BLEACHERS BREW EST. MAY 2006

Someone asked me how my blog and newspaper column came to be titled "Bleachers Brew". It's like this, it's an amalgam of sorts of two things: The bleachers area in the stadium/arena where I used to sit when I would watch baseball, football, and basketball games and Miles Davis' great jazz album Bitches Brew. That's how it got culled together. I originally planned on calling it "The View from the Big Chair" that is a nod to Tears For Fear's second album, Songs from the Big Chair. So there.

Friday, July 8, 2016

Former NZ Tall Black Andrew Clarke in town for FIBA OQT



This appears on philstar.com


Former NZ Tall Black Andrew Clarke in town for FIBA OQT
by rick olivares

Paul Henare and Pero Cameron aren’t the only former players of Philippines coach Tab Baldwin in Manila. Henare and Cameron are now coaching the New Zealand national team. The other former Baldwin Tall Black is 6’7” Andrew Parke, who played power forward for New Zealand in 1995 and from 1998-99 and for National Basketball League sides North Harbour and Otago. 

Since he hung up his hightops after the 2010 season, the Auckland-based Parke has busied himself with Fuzion Travel, an agency that organizes tours for Kiwis who wish to follow the Tall Blacks’ campaigns all over the world.

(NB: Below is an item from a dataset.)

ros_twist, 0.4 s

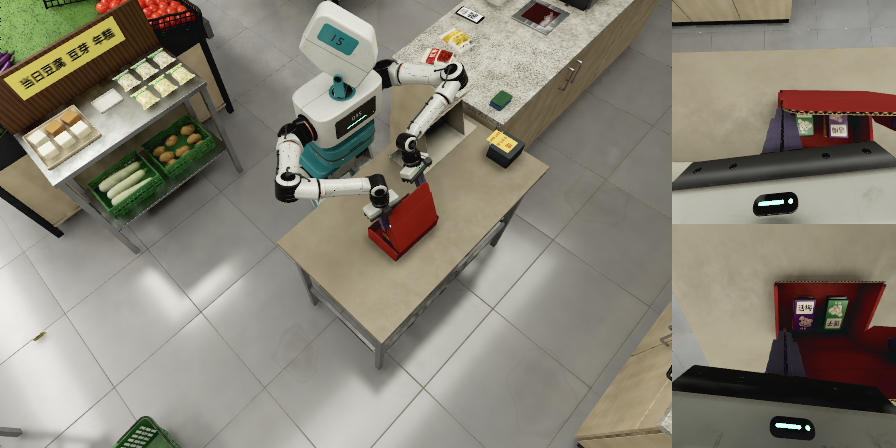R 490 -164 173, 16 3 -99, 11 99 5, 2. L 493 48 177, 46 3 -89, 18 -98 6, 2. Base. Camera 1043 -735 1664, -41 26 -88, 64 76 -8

“We didn’t get much of a group for this trip to Manila,” said Parke. “They are missing a lot. Especially after that massive win over the Philippines.”

New Zealand stunned the home team, 89-80, to enter the semifinals of the FIBA Olympic Qualifying Tournament in Manila. “That must have been a difficult win to take for Paul and Pero since they also played for Tab,” surmised Parke. “Tab built that program and if there was anyone who was familiar with what he was going to do it was Paul and Pero. The players are attuned to the system of Tab unlike the Philippines team that I understand is new."

“The Philippine team if they continue with Tab’s program will get better. It didn’t happen overnight for us.”

“It was a different time when I was playing we used to subsidize our travel. We didn’t have enough games in Europe as we concentrated at home. It’s changing now."